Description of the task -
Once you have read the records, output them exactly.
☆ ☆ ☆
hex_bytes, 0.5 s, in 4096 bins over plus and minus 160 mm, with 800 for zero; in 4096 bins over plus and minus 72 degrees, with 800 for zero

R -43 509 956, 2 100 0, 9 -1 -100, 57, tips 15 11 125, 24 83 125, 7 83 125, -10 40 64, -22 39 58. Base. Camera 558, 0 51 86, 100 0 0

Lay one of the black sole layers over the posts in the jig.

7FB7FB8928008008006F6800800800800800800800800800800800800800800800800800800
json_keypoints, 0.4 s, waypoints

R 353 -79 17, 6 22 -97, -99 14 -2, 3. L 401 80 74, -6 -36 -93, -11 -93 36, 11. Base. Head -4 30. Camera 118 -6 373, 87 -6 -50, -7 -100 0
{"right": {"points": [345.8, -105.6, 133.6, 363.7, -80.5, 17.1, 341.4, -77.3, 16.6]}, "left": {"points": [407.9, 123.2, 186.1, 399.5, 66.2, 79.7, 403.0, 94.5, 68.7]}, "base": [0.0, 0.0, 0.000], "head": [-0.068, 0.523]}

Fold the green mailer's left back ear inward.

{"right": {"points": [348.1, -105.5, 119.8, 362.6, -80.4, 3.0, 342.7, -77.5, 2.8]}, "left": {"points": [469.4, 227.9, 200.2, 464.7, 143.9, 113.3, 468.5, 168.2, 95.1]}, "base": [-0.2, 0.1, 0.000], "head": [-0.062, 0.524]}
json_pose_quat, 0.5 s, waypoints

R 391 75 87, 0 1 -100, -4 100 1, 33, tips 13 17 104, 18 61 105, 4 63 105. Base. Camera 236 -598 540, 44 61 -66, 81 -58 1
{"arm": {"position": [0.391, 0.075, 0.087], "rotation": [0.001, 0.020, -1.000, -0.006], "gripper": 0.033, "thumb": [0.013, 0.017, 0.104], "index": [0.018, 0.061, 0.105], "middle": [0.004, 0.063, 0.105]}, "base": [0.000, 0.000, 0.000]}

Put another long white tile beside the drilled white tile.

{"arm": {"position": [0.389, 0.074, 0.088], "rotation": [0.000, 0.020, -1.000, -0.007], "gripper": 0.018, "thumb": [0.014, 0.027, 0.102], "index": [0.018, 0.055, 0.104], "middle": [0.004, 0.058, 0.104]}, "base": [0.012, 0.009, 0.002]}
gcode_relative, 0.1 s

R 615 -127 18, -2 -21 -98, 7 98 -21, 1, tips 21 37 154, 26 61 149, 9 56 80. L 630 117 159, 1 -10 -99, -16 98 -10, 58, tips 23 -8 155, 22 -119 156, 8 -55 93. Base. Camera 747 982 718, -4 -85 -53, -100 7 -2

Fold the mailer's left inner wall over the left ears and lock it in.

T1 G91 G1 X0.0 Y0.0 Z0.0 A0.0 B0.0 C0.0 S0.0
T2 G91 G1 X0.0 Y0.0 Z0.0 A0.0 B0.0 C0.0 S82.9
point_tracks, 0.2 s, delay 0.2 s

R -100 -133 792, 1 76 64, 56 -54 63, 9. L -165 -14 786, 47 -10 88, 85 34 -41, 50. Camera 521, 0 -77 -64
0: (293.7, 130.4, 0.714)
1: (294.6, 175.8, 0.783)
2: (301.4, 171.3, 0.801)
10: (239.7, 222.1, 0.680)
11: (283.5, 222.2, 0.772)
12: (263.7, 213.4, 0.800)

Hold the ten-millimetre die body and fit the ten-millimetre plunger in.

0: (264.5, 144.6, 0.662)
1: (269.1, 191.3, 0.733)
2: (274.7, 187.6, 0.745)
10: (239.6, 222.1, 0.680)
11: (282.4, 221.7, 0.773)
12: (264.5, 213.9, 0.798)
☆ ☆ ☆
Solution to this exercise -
hex_bytes, 0.5 s, in 4096 bins over plus and minus 160 mm, with 800 for zero; in 4096 bins over plus and minus 72 degrees, with 800 for zero

R -43 509 956, 2 100 0, 9 -1 -100, 57, tips 15 11 125, 24 83 125, 7 83 125, -10 40 64, -22 39 58. Base. Camera 558, 0 51 86, 100 0 0

Lay one of the black sole layers over the posts in the jig.

7FB7FB8928008008006F6800800800800800800800800800800800800800800800800800800
json_keypoints, 0.4 s, waypoints

R 353 -79 17, 6 22 -97, -99 14 -2, 3. L 401 80 74, -6 -36 -93, -11 -93 36, 11. Base. Head -4 30. Camera 118 -6 373, 87 -6 -50, -7 -100 0
{"right": {"points": [345.8, -105.6, 133.6, 363.7, -80.5, 17.1, 341.4, -77.3, 16.6]}, "left": {"points": [407.9, 123.2, 186.1, 399.5, 66.2, 79.7, 403.0, 94.5, 68.7]}, "base": [0.0, 0.0, 0.000], "head": [-0.068, 0.523]}

Fold the green mailer's left back ear inward.

{"right": {"points": [348.1, -105.5, 119.8, 362.6, -80.4, 3.0, 342.7, -77.5, 2.8]}, "left": {"points": [469.4, 227.9, 200.2, 464.7, 143.9, 113.3, 468.5, 168.2, 95.1]}, "base": [-0.2, 0.1, 0.000], "head": [-0.062, 0.524]}
json_pose_quat, 0.5 s, waypoints

R 391 75 87, 0 1 -100, -4 100 1, 33, tips 13 17 104, 18 61 105, 4 63 105. Base. Camera 236 -598 540, 44 61 -66, 81 -58 1
{"arm": {"position": [0.391, 0.075, 0.087], "rotation": [0.001, 0.020, -1.000, -0.006], "gripper": 0.033, "thumb": [0.013, 0.017, 0.104], "index": [0.018, 0.061, 0.105], "middle": [0.004, 0.063, 0.105]}, "base": [0.000, 0.000, 0.000]}

Put another long white tile beside the drilled white tile.

{"arm": {"position": [0.389, 0.074, 0.088], "rotation": [0.000, 0.020, -1.000, -0.007], "gripper": 0.018, "thumb": [0.014, 0.027, 0.102], "index": [0.018, 0.055, 0.104], "middle": [0.004, 0.058, 0.104]}, "base": [0.012, 0.009, 0.002]}
gcode_relative, 0.1 s

R 615 -127 18, -2 -21 -98, 7 98 -21, 1, tips 21 37 154, 26 61 149, 9 56 80. L 630 117 159, 1 -10 -99, -16 98 -10, 58, tips 23 -8 155, 22 -119 156, 8 -55 93. Base. Camera 747 982 718, -4 -85 -53, -100 7 -2

Fold the mailer's left inner wall over the left ears and lock it in.

T1 G91 G1 X0.0 Y0.0 Z0.0 A0.0 B0.0 C0.0 S0.0
T2 G91 G1 X0.0 Y0.0 Z0.0 A0.0 B0.0 C0.0 S82.9
point_tracks, 0.2 s, delay 0.2 s

R -100 -133 792, 1 76 64, 56 -54 63, 9. L -165 -14 786, 47 -10 88, 85 34 -41, 50. Camera 521, 0 -77 -64
0: (293.7, 130.4, 0.714)
1: (294.6, 175.8, 0.783)
2: (301.4, 171.3, 0.801)
10: (239.7, 222.1, 0.680)
11: (283.5, 222.2, 0.772)
12: (263.7, 213.4, 0.800)

Hold the ten-millimetre die body and fit the ten-millimetre plunger in.

0: (264.5, 144.6, 0.662)
1: (269.1, 191.3, 0.733)
2: (274.7, 187.6, 0.745)
10: (239.6, 222.1, 0.680)
11: (282.4, 221.7, 0.773)
12: (264.5, 213.9, 0.798)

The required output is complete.